Until we get a business friendly atmosphere, a government not out to socialize America, and a congress that stops robbing us of trillions to cover up their mistakes, investments are going to decline, and decline severely. Mock us who are staying on the sidelines, but we'll get the last laugh before it's over. History is on our side.
the only problem with this idea is that he didn't go far enough, no banks should be allowed to give their employees a cash bonus, just stock options, and their salaries should also have to meet government approval, simply put, they have shown they can't be trusted, and therefore they need to be treated as an enemy of the state and controled, I've read the constitution many times, and never have I found that"OOPS" was a right, so stop pretending they have a right to make mistakes, they don't, the banking system is highly corrupt and needs cleaning, and I have to state, I like the chinese model for dealing with corruption, and every american should feel the same and demand the politicians follow their desire, and hold these theives totally accountable for every mistake they say they've made, and this situation wasn't a mistake, they set the world up for a fall and have been allowed to get away with it
BUT THE ONES WHO NEED A PAYCUT IS CONGRESS TILL THEY FIX THIS!!!GIVE THE PEOPLE (TAXPAYERS) THERE MONEY BACK $5,000. IN WITHHOLDING FOR ME ANYWAY AND WE THE PEOPLE WILL BRING THIS ECONOMY BACK!!!

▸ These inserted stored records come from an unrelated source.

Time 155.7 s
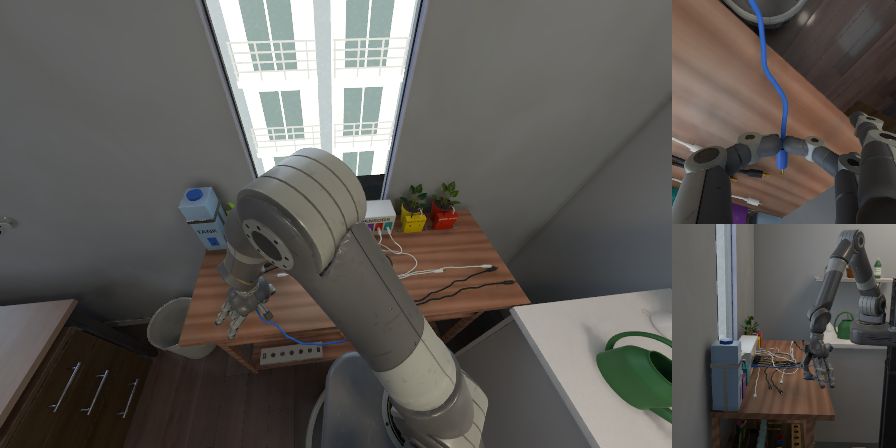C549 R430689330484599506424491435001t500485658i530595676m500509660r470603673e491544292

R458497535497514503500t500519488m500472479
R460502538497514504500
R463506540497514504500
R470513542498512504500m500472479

IF YOUR COMPANY IS SO BIG YOUR FAILER IS BAD FOR THE ECONOMY , AND YOU ARE GOING UNDER YOU EXECUTIVES ARE TAKING TOO MUCH MONEY OUT, AND SOULD CUT THEIR OWN SALARIES , JUST HOW MANY CARS DO YOU NEED FOR YOUR PRIVATE USE ETC....IF YOUR COMPANY IS DOING GOOD THEN HAVE YOUR PLANES AND CARS WHEN YOUR ECONOMY IS NOT DOING GOOD DO NOT ASK TAXPAYER TO BAIL YOU OUT SO YOU CAN KEEP ALL YOU STUFF SELL SOME OF IT...

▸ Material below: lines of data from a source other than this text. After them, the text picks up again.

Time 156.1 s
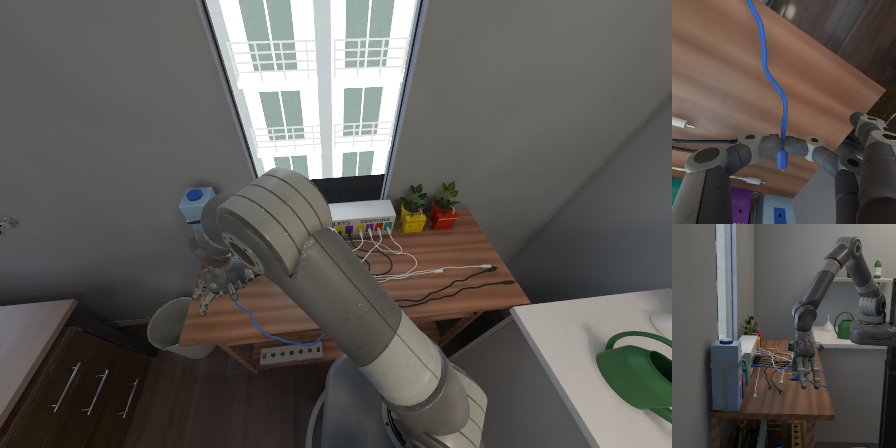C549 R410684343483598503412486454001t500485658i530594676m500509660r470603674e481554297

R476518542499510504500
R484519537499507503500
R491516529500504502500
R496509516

I don't see such a clear separation between politicians who made policy and the bank executives who lobbied them to make those policies (e.g. the "Mozillo's friends" Countrywide discount). Both groups are eager to revise history and whitewash their respective responsibility.

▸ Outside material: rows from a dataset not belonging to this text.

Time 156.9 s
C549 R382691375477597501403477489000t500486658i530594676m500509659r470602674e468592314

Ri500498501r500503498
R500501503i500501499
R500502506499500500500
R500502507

I agree that taking away financial incentive to work isn't likely to produce much. I calculated that I would have made more money over the last 12 months by collecting unemployment benefits (which have now been extended to infinity and beyond) instead of working for greatly-reduced pay. Bank executives realizing that people who work much easier, lower-presssure jobs are making more money than them because of some political stunt will no doubt feel at least half as demoralized as I do.
Words cannot express how depressing it is to realize that the goverment is giving people unlimited paid vacations that I missed out on because I chose to work for less. I hate my job and am desperately in need of my first time off in many years, but I won't get it because that goverment boon went to people who choose not to do whatever it takes to get a job. Keep on rewarding the weak and lazy while punishing the hard-working and see how long our nation survives.
"The irony is that bank executives weren't the primary cause of the crisis, the very politicians and Federal Reserve who are now on their moral high horse were." So true! Excellent post Dr. Horwitz.